Amber's Abode

stuck in a moment

Okay, so this might turn into more rant than I mean it to be.  So fair warning.  And it's not directed at anyone in particular, but maybe at a nebulous group of people.  It's meant to be more of an update on where I am and why I haven't written anything in forever or communicated with those of you who are used to regularly communicating with me.

The easiest way to describe it would be to borrow from the song lyrics of U2.  I'm stuck in a moment.  Actually a collection of moments, but the concept is the same.  Now before I go explaining a little bit more, I would like to say to that nebulous group of people:

I CAN NOT JUST SNAP OUT OF IT!  IF I COULD, I WOULD'VE ALREADY, BECAUSE THIS REALLY SUCKS!  AND FOR THE FEW WHO CHOSE TO COMMENT FURTHER IN THEIR ADVICE, I AM NOT LAZY, AND I REALLY DO WANT TO CHANGE THINGS, LIKE WITH SCHOOL OR A JOB, BUT I LACK THE ENERGY RIGHT NOW.  HOWEVER THIS IS REAL.  I AM NOT MAKING IT UP AND IT'S WHERE I AM RIGHT NOW.  THERE IS NO JUST GET OVER IT, SO IF THAT'S ALL YOU FEEL COMPELLED TO SAY, PLEASE DO NOT WRITE OR CALL!

Now for the rest of you who genuinely are caring and concerned.  I am depressed, but now I have also been diagnosed with anxiety disorder.  I am not medicated yet because they're trying to figure out what medicines will work for me.  What this means from a practical standpoint for me right now is that anything that requires outside stimulus triggers an adrenaline response.  So for three weeks solid, since my first recently documented anxiety attack, there has been adrenaline running through my system, at various levels, but always there.  So even when very little is going on, the phone rings for example, I get startled and scared.  Adrenaline level up.  And if I actually answer the phone and it is something stressful like a friend going through a divorce needing help or a friend trying to get me to come out and dance or sing when I don't feel equipped to be adequate in any of the above situations, (hugs and apologies to Nick and Incoded) or so-called family that calls and shows up in five minutes without warning, then the adrenaline level go way way up and I get dizzy and actually sick to my stomach.  I have lost its entire contents on the bus, in public, and at home, multiple times recently.  Very embarrassing.  I also really honestly very tired.  Pretty much all the time.

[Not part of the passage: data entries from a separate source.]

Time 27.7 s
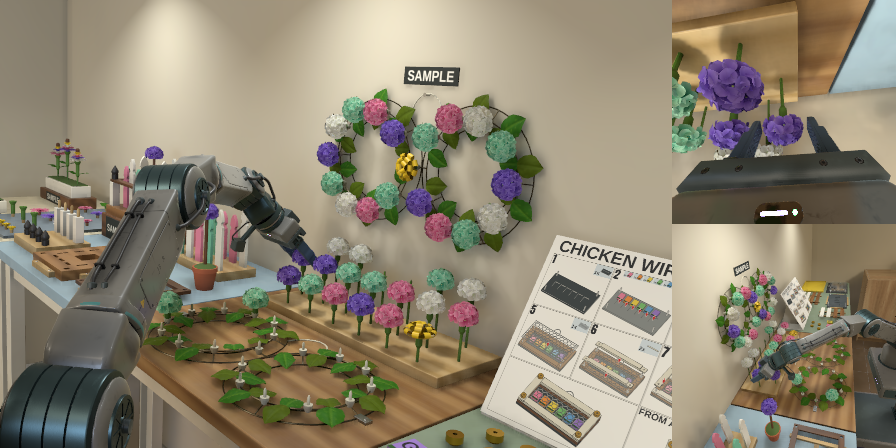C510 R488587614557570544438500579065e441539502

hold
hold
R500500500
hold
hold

Even things that I used to love, like poker and karaoke, I avoid.  This is scary to me, because I'm usually very very social.  But now I really don't like people.  And the shallow people of poker are especially annoying.  I've been making myself go at least once a week anyway because right now the monthly prize is a really big Fred Meyer gift card, which I really really need right now.  But after this month, I imagine that will stop as well, at least until they get some medicine figured out.

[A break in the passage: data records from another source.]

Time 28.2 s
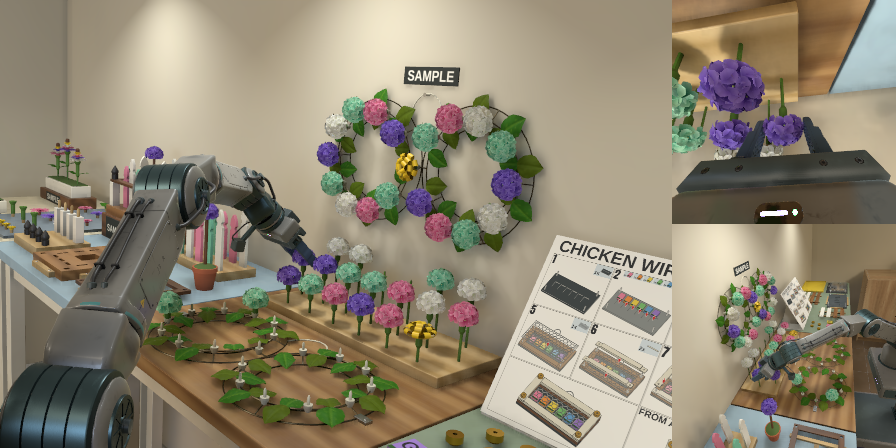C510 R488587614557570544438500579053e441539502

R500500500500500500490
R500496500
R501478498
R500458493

Right now the only three activities that don't trigger adrenaline responses and/or extreme amounts of pain are sleeping, reading, and watching TV or a movie.  So I've been doing a lot of that.  There are days when I don't even turn on my computer.  But I have discovered what I will get with my Christmas money, if I get any.  It's called a Kindle by Amazon.  It's an e-book reader, but you don't have to have a computer.  It's wireless, and the screen is free of glare.  It's amazing.  The screen actually looks like paper.  And the buttons are easy to push.  I actually got to try one at my friend Patti's apartment.  I'm grateful for her.  She moved in here last weekend with similar disabilities to me and she can hear and she is younger than most here and likes to play video games and read.  So I can go down to her apartment sometimes when I get really lonely.  But anyway, the current Kindle costs like $350, so I will be waiting a while saving up, but she says she will try to help me write a grant for it or something.  So we will see.

Anyway, they just gave me my sleeping medicine, so I'm going to go try to sleep.  Pretty much impossible at night because my brain won't shut up.  I will try to be better about contact, but please be patient.  I know I will eventually get through this, but for right now, all I can do is ride it out.  I am one of the ones that was very excited at the history making presidential election, but it still remains to be seen whether he can keep his promises, and even if he does, it's not going to affect my life in particular for a little while.  Still I feel American more now somehow.  Like for whatever reason I'm more engaged in the process.

I have to wonder though, I wonder if he too will need Ativan soon.  :-).